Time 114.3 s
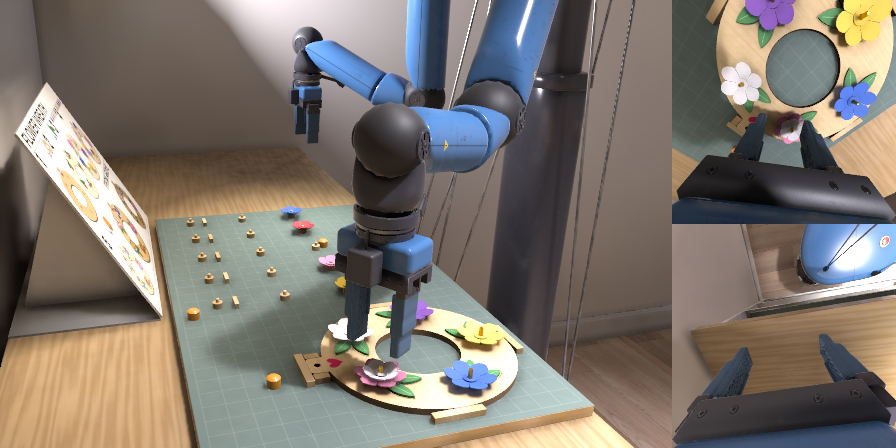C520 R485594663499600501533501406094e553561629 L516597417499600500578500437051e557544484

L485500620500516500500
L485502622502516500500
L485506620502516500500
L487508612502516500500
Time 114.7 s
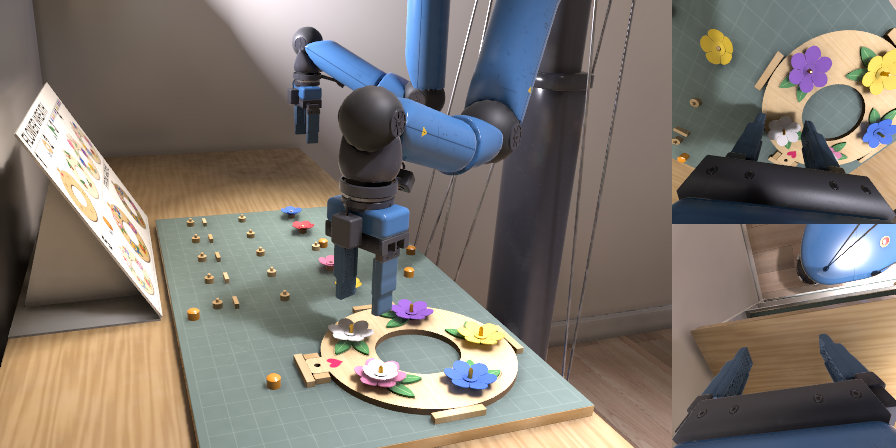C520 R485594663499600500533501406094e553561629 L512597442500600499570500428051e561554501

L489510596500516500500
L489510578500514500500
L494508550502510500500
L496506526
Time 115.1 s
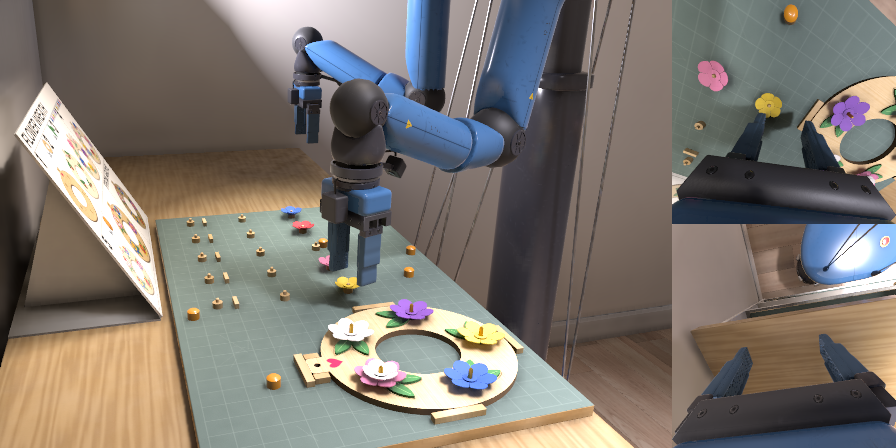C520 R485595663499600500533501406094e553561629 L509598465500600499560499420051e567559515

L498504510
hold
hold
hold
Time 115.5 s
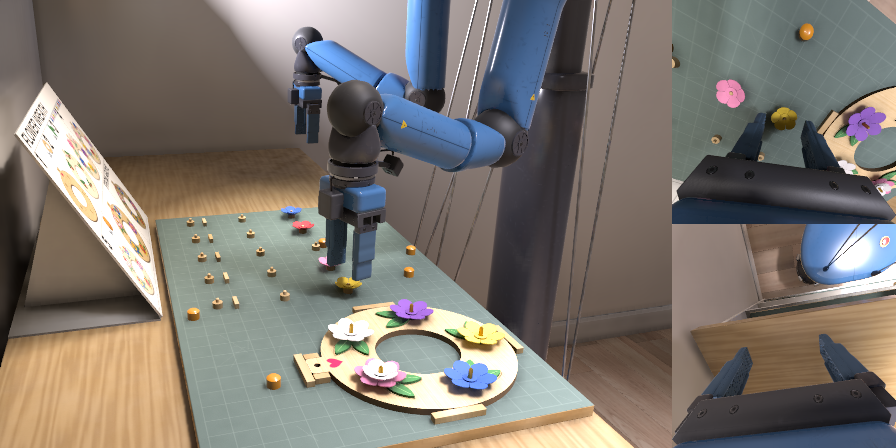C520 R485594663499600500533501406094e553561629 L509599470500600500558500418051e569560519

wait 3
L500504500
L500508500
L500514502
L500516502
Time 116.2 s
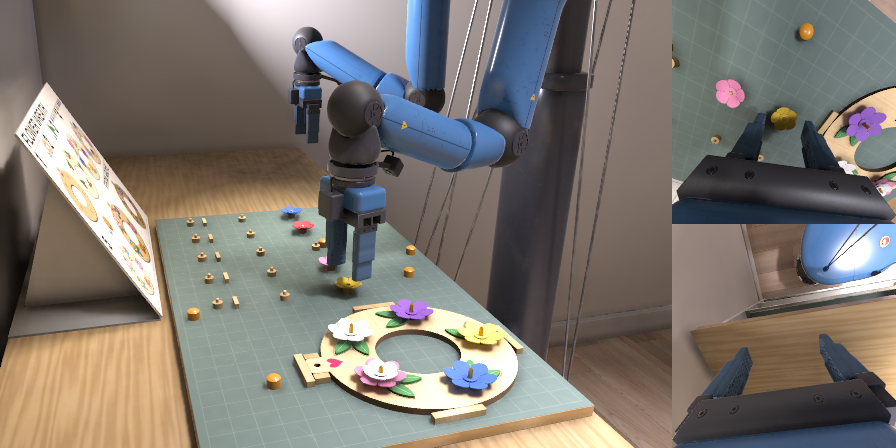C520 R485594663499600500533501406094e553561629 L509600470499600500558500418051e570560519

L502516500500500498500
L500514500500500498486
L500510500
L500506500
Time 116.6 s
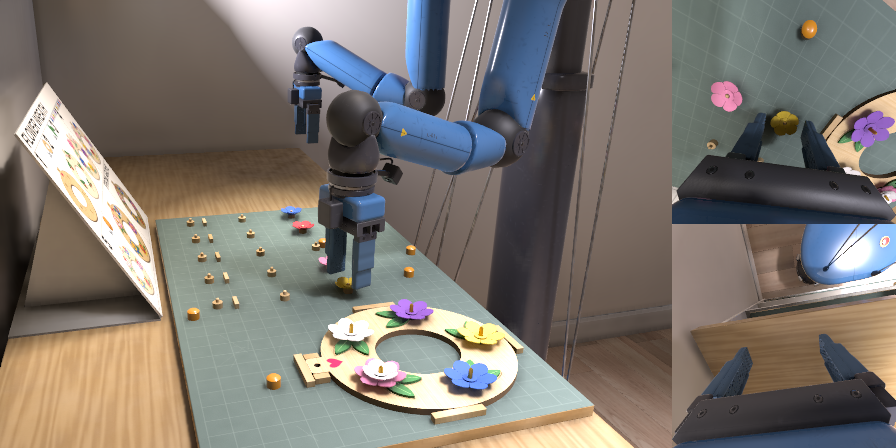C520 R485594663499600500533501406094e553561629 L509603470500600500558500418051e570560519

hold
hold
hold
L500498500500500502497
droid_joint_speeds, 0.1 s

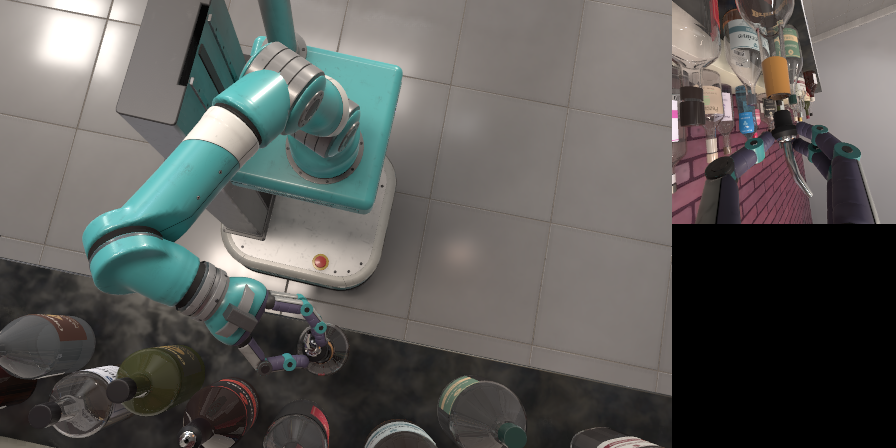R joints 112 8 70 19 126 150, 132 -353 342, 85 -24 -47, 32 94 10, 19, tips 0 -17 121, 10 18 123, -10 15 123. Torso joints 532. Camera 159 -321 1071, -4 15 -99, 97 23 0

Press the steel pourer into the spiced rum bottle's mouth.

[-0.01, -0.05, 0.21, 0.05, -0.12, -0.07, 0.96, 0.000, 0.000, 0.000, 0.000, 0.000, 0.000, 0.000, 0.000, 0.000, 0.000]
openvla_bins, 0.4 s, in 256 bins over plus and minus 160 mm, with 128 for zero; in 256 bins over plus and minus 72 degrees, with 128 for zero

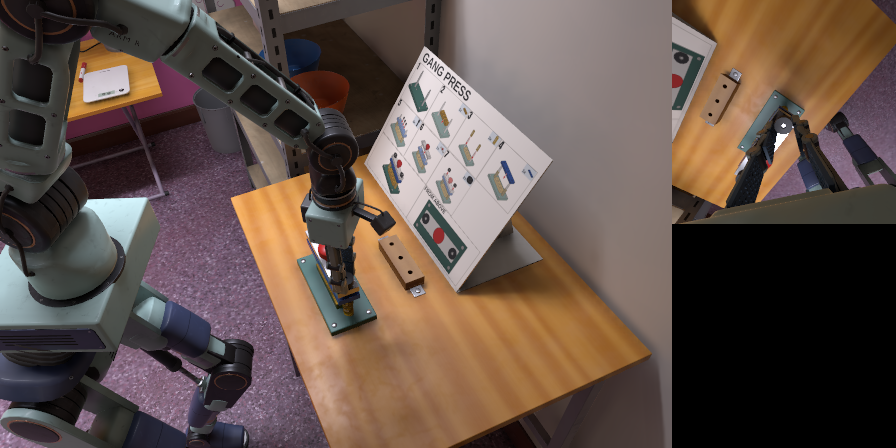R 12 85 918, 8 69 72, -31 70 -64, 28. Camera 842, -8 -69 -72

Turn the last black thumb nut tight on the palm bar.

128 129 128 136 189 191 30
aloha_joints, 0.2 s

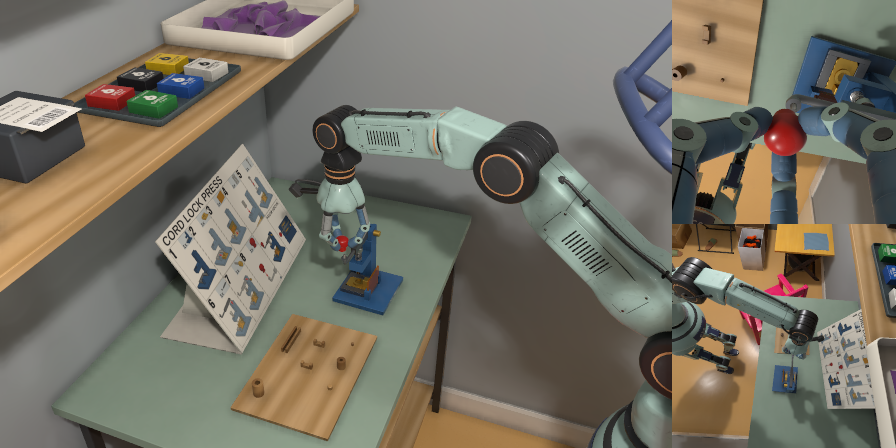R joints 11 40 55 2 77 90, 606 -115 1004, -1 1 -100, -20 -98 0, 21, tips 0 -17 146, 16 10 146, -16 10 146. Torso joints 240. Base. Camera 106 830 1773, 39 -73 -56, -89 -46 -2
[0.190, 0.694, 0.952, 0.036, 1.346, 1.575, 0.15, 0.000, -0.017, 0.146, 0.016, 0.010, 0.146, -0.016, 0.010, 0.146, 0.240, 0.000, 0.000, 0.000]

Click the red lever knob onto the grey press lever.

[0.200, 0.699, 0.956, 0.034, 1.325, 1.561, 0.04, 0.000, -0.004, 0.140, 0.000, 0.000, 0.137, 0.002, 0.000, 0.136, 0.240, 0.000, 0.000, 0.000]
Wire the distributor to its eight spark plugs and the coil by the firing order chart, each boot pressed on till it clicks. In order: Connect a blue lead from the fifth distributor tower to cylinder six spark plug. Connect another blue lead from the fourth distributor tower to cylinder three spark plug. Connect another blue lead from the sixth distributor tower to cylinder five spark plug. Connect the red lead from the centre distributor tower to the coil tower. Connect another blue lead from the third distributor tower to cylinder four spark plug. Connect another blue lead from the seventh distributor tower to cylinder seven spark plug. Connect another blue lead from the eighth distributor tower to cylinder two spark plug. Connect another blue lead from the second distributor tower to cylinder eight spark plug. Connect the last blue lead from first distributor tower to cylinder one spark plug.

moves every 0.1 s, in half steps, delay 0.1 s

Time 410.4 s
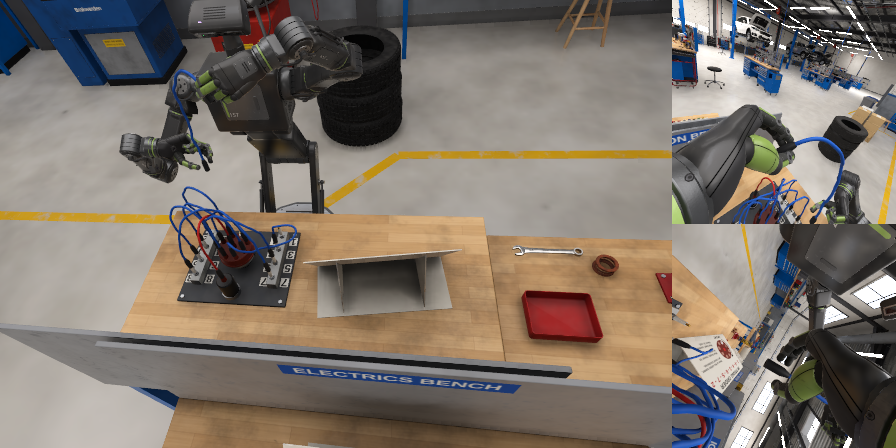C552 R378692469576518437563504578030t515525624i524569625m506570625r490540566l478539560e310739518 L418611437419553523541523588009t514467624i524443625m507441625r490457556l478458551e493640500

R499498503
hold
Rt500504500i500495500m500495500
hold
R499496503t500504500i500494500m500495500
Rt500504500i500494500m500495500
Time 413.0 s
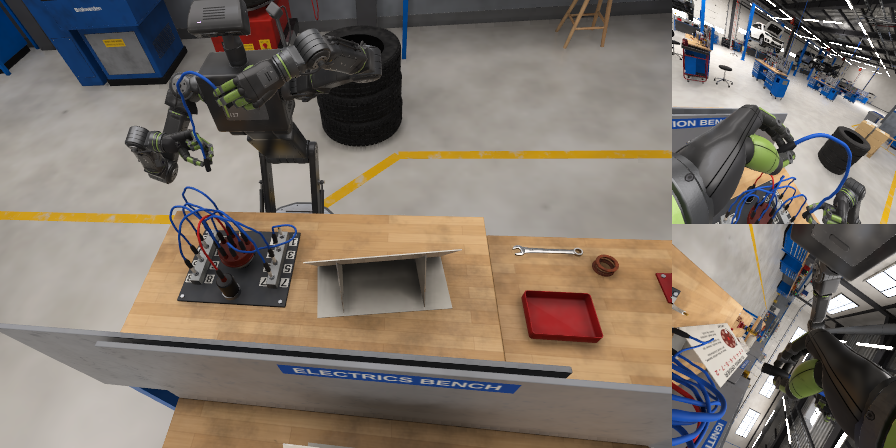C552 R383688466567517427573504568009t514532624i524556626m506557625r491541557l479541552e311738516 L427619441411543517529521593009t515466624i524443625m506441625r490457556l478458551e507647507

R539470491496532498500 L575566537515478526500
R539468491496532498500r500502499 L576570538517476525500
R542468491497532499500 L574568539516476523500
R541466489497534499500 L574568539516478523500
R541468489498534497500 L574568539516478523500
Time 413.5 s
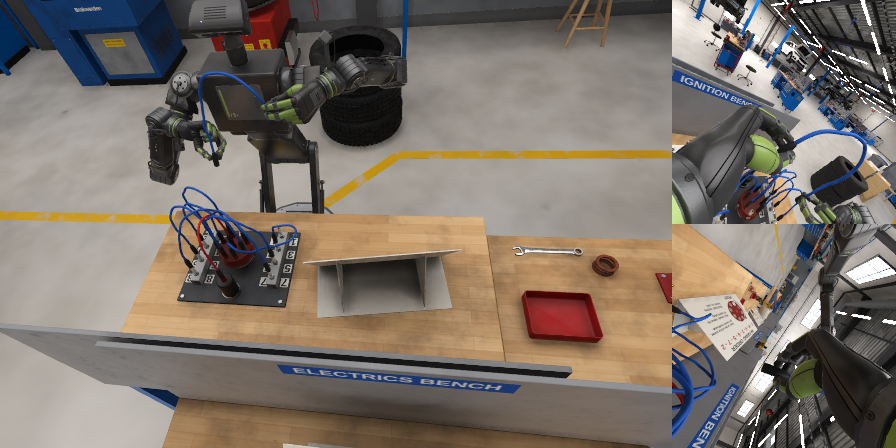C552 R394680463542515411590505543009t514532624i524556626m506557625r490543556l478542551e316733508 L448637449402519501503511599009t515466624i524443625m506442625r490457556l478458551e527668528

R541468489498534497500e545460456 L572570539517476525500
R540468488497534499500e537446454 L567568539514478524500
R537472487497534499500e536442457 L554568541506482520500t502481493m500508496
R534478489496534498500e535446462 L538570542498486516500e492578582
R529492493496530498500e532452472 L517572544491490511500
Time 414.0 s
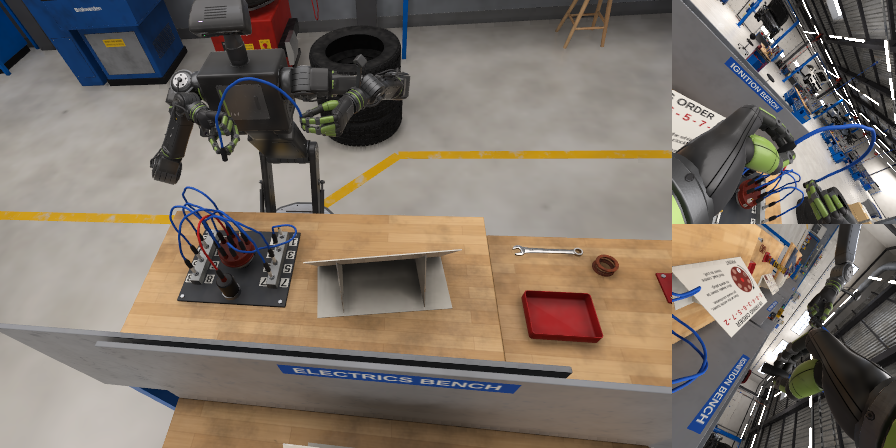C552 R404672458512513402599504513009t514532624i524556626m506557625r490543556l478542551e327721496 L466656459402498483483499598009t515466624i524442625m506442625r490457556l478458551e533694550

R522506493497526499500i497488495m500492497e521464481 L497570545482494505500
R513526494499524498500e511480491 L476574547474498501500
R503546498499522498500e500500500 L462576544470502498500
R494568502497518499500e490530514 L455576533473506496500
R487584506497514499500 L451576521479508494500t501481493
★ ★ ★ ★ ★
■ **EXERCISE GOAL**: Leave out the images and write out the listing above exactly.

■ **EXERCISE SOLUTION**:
Time 114.3 s
C520 R485594663499600501533501406094e553561629 L516597417499600500578500437051e557544484

L485500620500516500500
L485502622502516500500
L485506620502516500500
L487508612502516500500
Time 114.7 s
C520 R485594663499600500533501406094e553561629 L512597442500600499570500428051e561554501

L489510596500516500500
L489510578500514500500
L494508550502510500500
L496506526
Time 115.1 s
C520 R485595663499600500533501406094e553561629 L509598465500600499560499420051e567559515

L498504510
hold
hold
hold
Time 115.5 s
C520 R485594663499600500533501406094e553561629 L509599470500600500558500418051e569560519

wait 3
L500504500
L500508500
L500514502
L500516502
Time 116.2 s
C520 R485594663499600500533501406094e553561629 L509600470499600500558500418051e570560519

L502516500500500498500
L500514500500500498486
L500510500
L500506500
Time 116.6 s
C520 R485594663499600500533501406094e553561629 L509603470500600500558500418051e570560519

hold
hold
hold
L500498500500500502497
droid_joint_speeds, 0.1 s

R joints 112 8 70 19 126 150, 132 -353 342, 85 -24 -47, 32 94 10, 19, tips 0 -17 121, 10 18 123, -10 15 123. Torso joints 532. Camera 159 -321 1071, -4 15 -99, 97 23 0

Press the steel pourer into the spiced rum bottle's mouth.

[-0.01, -0.05, 0.21, 0.05, -0.12, -0.07, 0.96, 0.000, 0.000, 0.000, 0.000, 0.000, 0.000, 0.000, 0.000, 0.000, 0.000]
openvla_bins, 0.4 s, in 256 bins over plus and minus 160 mm, with 128 for zero; in 256 bins over plus and minus 72 degrees, with 128 for zero

R 12 85 918, 8 69 72, -31 70 -64, 28. Camera 842, -8 -69 -72

Turn the last black thumb nut tight on the palm bar.

128 129 128 136 189 191 30
aloha_joints, 0.2 s

R joints 11 40 55 2 77 90, 606 -115 1004, -1 1 -100, -20 -98 0, 21, tips 0 -17 146, 16 10 146, -16 10 146. Torso joints 240. Base. Camera 106 830 1773, 39 -73 -56, -89 -46 -2
[0.190, 0.694, 0.952, 0.036, 1.346, 1.575, 0.15, 0.000, -0.017, 0.146, 0.016, 0.010, 0.146, -0.016, 0.010, 0.146, 0.240, 0.000, 0.000, 0.000]

Click the red lever knob onto the grey press lever.

[0.200, 0.699, 0.956, 0.034, 1.325, 1.561, 0.04, 0.000, -0.004, 0.140, 0.000, 0.000, 0.137, 0.002, 0.000, 0.136, 0.240, 0.000, 0.000, 0.000]
Wire the distributor to its eight spark plugs and the coil by the firing order chart, each boot pressed on till it clicks. In order: Connect a blue lead from the fifth distributor tower to cylinder six spark plug. Connect another blue lead from the fourth distributor tower to cylinder three spark plug. Connect another blue lead from the sixth distributor tower to cylinder five spark plug. Connect the red lead from the centre distributor tower to the coil tower. Connect another blue lead from the third distributor tower to cylinder four spark plug. Connect another blue lead from the seventh distributor tower to cylinder seven spark plug. Connect another blue lead from the eighth distributor tower to cylinder two spark plug. Connect another blue lead from the second distributor tower to cylinder eight spark plug. Connect the last blue lead from first distributor tower to cylinder one spark plug.

moves every 0.1 s, in half steps, delay 0.1 s

Time 410.4 s
C552 R378692469576518437563504578030t515525624i524569625m506570625r490540566l478539560e310739518 L418611437419553523541523588009t514467624i524443625m507441625r490457556l478458551e493640500

R499498503
hold
Rt500504500i500495500m500495500
hold
R499496503t500504500i500494500m500495500
Rt500504500i500494500m500495500
Time 413.0 s
C552 R383688466567517427573504568009t514532624i524556626m506557625r491541557l479541552e311738516 L427619441411543517529521593009t515466624i524443625m506441625r490457556l478458551e507647507

R539470491496532498500 L575566537515478526500
R539468491496532498500r500502499 L576570538517476525500
R542468491497532499500 L574568539516476523500
R541466489497534499500 L574568539516478523500
R541468489498534497500 L574568539516478523500
Time 413.5 s
C552 R394680463542515411590505543009t514532624i524556626m506557625r490543556l478542551e316733508 L448637449402519501503511599009t515466624i524443625m506442625r490457556l478458551e527668528

R541468489498534497500e545460456 L572570539517476525500
R540468488497534499500e537446454 L567568539514478524500
R537472487497534499500e536442457 L554568541506482520500t502481493m500508496
R534478489496534498500e535446462 L538570542498486516500e492578582
R529492493496530498500e532452472 L517572544491490511500
Time 414.0 s
C552 R404672458512513402599504513009t514532624i524556626m506557625r490543556l478542551e327721496 L466656459402498483483499598009t515466624i524442625m506442625r490457556l478458551e533694550

R522506493497526499500i497488495m500492497e521464481 L497570545482494505500
R513526494499524498500e511480491 L476574547474498501500
R503546498499522498500e500500500 L462576544470502498500
R494568502497518499500e490530514 L455576533473506496500
R487584506497514499500 L451576521479508494500t501481493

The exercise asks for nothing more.